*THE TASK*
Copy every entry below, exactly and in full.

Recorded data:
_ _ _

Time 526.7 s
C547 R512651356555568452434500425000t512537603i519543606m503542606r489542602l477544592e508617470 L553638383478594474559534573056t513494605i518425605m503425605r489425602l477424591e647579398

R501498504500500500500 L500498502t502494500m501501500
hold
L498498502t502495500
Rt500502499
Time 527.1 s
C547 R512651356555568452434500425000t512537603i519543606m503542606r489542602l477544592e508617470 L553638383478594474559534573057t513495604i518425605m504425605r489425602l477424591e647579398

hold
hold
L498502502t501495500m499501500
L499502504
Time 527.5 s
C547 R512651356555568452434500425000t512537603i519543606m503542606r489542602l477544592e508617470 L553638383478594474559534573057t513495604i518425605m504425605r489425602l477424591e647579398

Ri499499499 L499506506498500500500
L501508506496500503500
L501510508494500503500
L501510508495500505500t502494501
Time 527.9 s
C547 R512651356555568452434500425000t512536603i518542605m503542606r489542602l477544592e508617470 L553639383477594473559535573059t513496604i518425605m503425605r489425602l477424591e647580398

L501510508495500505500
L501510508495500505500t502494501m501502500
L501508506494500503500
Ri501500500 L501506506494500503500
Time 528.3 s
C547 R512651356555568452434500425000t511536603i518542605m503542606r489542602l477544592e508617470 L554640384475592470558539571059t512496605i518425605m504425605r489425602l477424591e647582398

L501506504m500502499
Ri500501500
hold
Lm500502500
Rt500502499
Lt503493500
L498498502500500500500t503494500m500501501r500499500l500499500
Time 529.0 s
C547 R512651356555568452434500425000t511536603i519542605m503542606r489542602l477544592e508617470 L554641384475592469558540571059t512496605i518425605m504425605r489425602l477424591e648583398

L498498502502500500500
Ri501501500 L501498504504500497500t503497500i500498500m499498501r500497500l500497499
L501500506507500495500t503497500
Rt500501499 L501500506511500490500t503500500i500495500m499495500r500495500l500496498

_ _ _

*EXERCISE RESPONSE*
Time 526.7 s
C547 R512651356555568452434500425000t512537603i519543606m503542606r489542602l477544592e508617470 L553638383478594474559534573056t513494605i518425605m503425605r489425602l477424591e647579398

R501498504500500500500 L500498502t502494500m501501500
hold
L498498502t502495500
Rt500502499
Time 527.1 s
C547 R512651356555568452434500425000t512537603i519543606m503542606r489542602l477544592e508617470 L553638383478594474559534573057t513495604i518425605m504425605r489425602l477424591e647579398

hold
hold
L498502502t501495500m499501500
L499502504
Time 527.5 s
C547 R512651356555568452434500425000t512537603i519543606m503542606r489542602l477544592e508617470 L553638383478594474559534573057t513495604i518425605m504425605r489425602l477424591e647579398

Ri499499499 L499506506498500500500
L501508506496500503500
L501510508494500503500
L501510508495500505500t502494501
Time 527.9 s
C547 R512651356555568452434500425000t512536603i518542605m503542606r489542602l477544592e508617470 L553639383477594473559535573059t513496604i518425605m503425605r489425602l477424591e647580398

L501510508495500505500
L501510508495500505500t502494501m501502500
L501508506494500503500
Ri501500500 L501506506494500503500
Time 528.3 s
C547 R512651356555568452434500425000t511536603i518542605m503542606r489542602l477544592e508617470 L554640384475592470558539571059t512496605i518425605m504425605r489425602l477424591e647582398

L501506504m500502499
Ri500501500
hold
Lm500502500
Rt500502499
Lt503493500
L498498502500500500500t503494500m500501501r500499500l500499500
Time 529.0 s
C547 R512651356555568452434500425000t511536603i519542605m503542606r489542602l477544592e508617470 L554641384475592469558540571059t512496605i518425605m504425605r489425602l477424591e648583398

L498498502502500500500
Ri501501500 L501498504504500497500t503497500i500498500m499498501r500497500l500497499
L501500506507500495500t503497500
Rt500501499 L501500506511500490500t503500500i500495500m499495500r500495500l500496498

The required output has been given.